Why Product Teams Need Review Data at Scale
Your competitors' customers are telling you exactly what they hate, what they love, and what they wish existed. Right now. Publicly. The question isn't whether that data is valuable — it's whether you can collect and analyze it fast enough to act on it.
Product managers who rely on quarterly NPS surveys or manual review browsing are working with a fraction of the signal available online. Amazon alone hosts over 200 million reviews. Trustpilot holds 50 million and counting. G2 and Capterra catalog detailed B2B software feedback. The App Stores are sentiment goldmines with version-by-version granularity.
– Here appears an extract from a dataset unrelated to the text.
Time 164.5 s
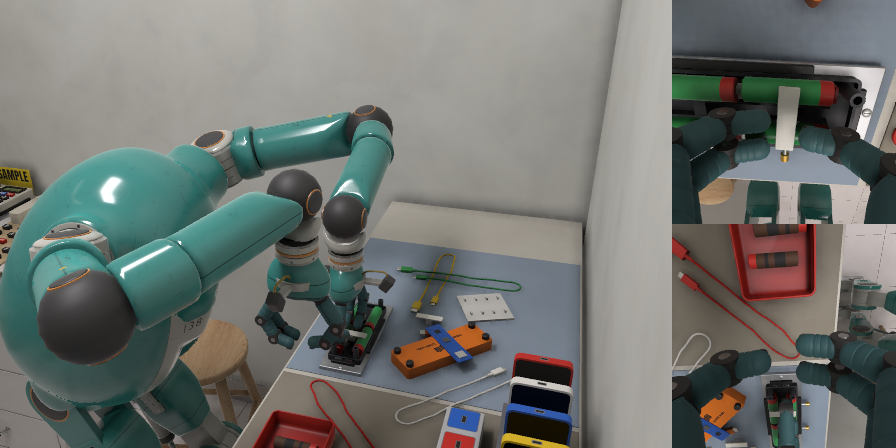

Scraping product reviews for sentiment analysis lets you move from anecdotal understanding to systematic insight — tracking perception across markets, catching emerging complaints before they trend, and quantifying competitor weaknesses your roadmap can exploit.
This guide walks through the full pipeline: which sources to target, what data you can actually extract, how to pick the right proxy infrastructure, how to process reviews into sentiment, and the legal boundaries you must respect.
Target Sources and What You'll Find
Not all review platforms are created equal. Each serves a different market segment and exposes different data fields. Here's a breakdown of the five source categories that matter most.
Amazon Product Reviews
Amazon is the largest single repository of consumer product sentiment on the internet. For any physical product or digital tool sold on Amazon, you'll find:
- Star ratings (1–5) and review counts per product
- Review text, often detailed and multi-paragraph
- Verified purchase flags — critical for filtering out fake or incentivized reviews
- Helpful-vote counts — a proxy for review influence and representativeness
- Review date and sometimes product variant (size, color)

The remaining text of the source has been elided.